This database contains information on the manual curation of 1052 FlyBase identifiers, which are putative site-specific transcription factors, based on FlyBase/Gene Ontology annotation or the DBD Transcription Factor Database.
Authors: Boris Adryan and Sarah A. Teichmann
Although the published sequence of the fly genome has been available for many years now, it is still difficult to name the number of exact number site-specific transcription factors (TFs). The major obstacles in counting those factors lie within the experimental and computational identification of TFs, as well as in the lack of a unifying resource for the community. We sought to address this challenge by combining powerful computational methods with a vigorous manual curation and literature study. The results of this attempt can be seen on www.FlyTF.org.
We first seeded a list of proteins that were putative transcription factors, identified by one or both of the two following approaches:
GO. Transcription factors were identified using the Gene Ontology annotation (September 2005) from FlyBase. We counted those FlyBase identifiers(FBgn) as candidate TFs which had GO annotations as described in the Supplementary Material.
DBD. A long standing interest of our group is the structural identification of transcription factors (for background, see DBD, the DNA Binding Domain Transcription Factor Database, Kummerfeld & Teichmann, 2006). The TFs identified by this resource are detected using hidden Markov models of a manually curated list of structurally determined DNA binding domains. Using this strategy, based on an evaluation using a large set of annotated protein sequences, we find that it is extremely accurate (97% correct) and has good coverage (65% identification rate). We used DBD v1.2 for this analysis, which yielded 591 candidates.

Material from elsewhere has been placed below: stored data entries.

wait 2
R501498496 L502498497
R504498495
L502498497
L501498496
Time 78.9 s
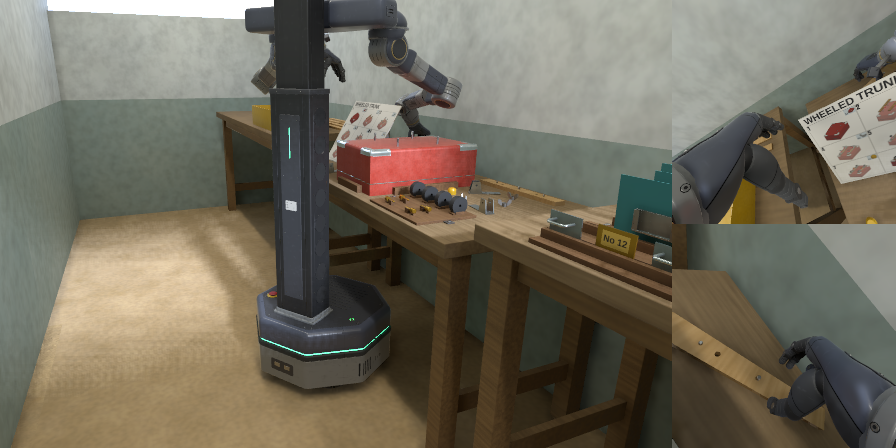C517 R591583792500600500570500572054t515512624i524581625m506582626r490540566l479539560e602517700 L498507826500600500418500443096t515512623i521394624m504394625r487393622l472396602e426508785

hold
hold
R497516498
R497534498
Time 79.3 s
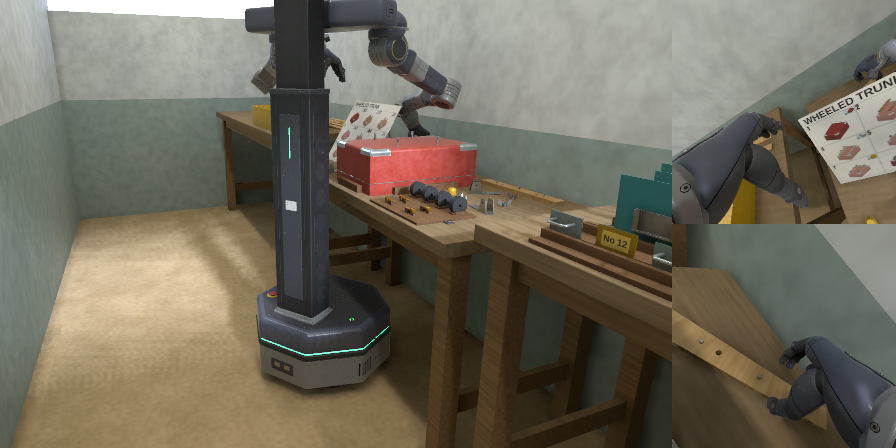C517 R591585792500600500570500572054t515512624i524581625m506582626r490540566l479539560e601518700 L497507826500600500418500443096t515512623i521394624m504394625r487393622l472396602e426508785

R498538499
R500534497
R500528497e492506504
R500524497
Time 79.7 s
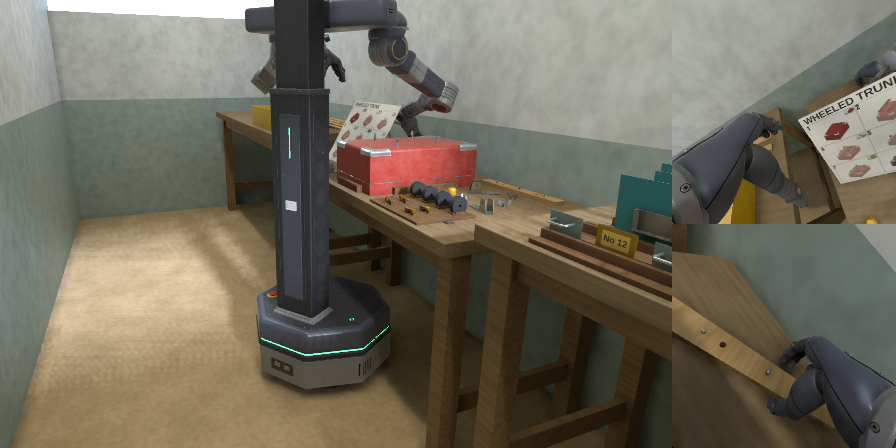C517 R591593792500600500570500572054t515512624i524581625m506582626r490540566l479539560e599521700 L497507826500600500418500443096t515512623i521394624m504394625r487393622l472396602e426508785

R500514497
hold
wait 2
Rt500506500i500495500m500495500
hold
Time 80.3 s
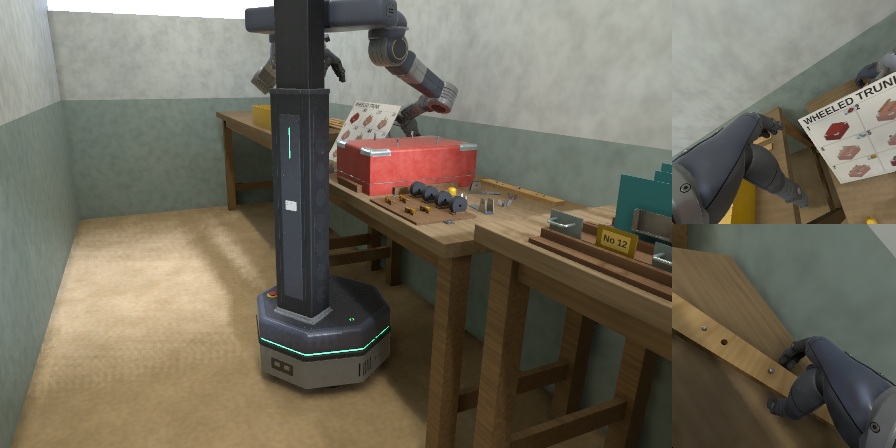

There was generally a good overlap between the two approaches. In total, 1052 proteins were primary candidate TFs.
Reading & Verdict.
We focused on two separate aspects of the molecular function of transcription factors: DNA binding and transcription regulatory properties. We assessed the evidence for these two properties of each candidate transcription factor by using FlyBase annotation (mostly the sections on Gene Ontology and References), which also included the review of evidence stated for the GO annotation. Assignments to GO were not treated as evidence as such, but rather as pointers to the literature. Those assignments by evidence of sequence similarity or electronic annotation would only be accepted if the carefully benchmarked predictions (DBD) or experimental evidence from the literature were in favour for this annotation. Additional information was retrieved from PubMed or the iHOP search tool. Curated data from Casey Bergman's Drosophila DNase I Footprint Database (v2.0) at www.flyreg.org and the data-mining project FlyMine was included in our annotation.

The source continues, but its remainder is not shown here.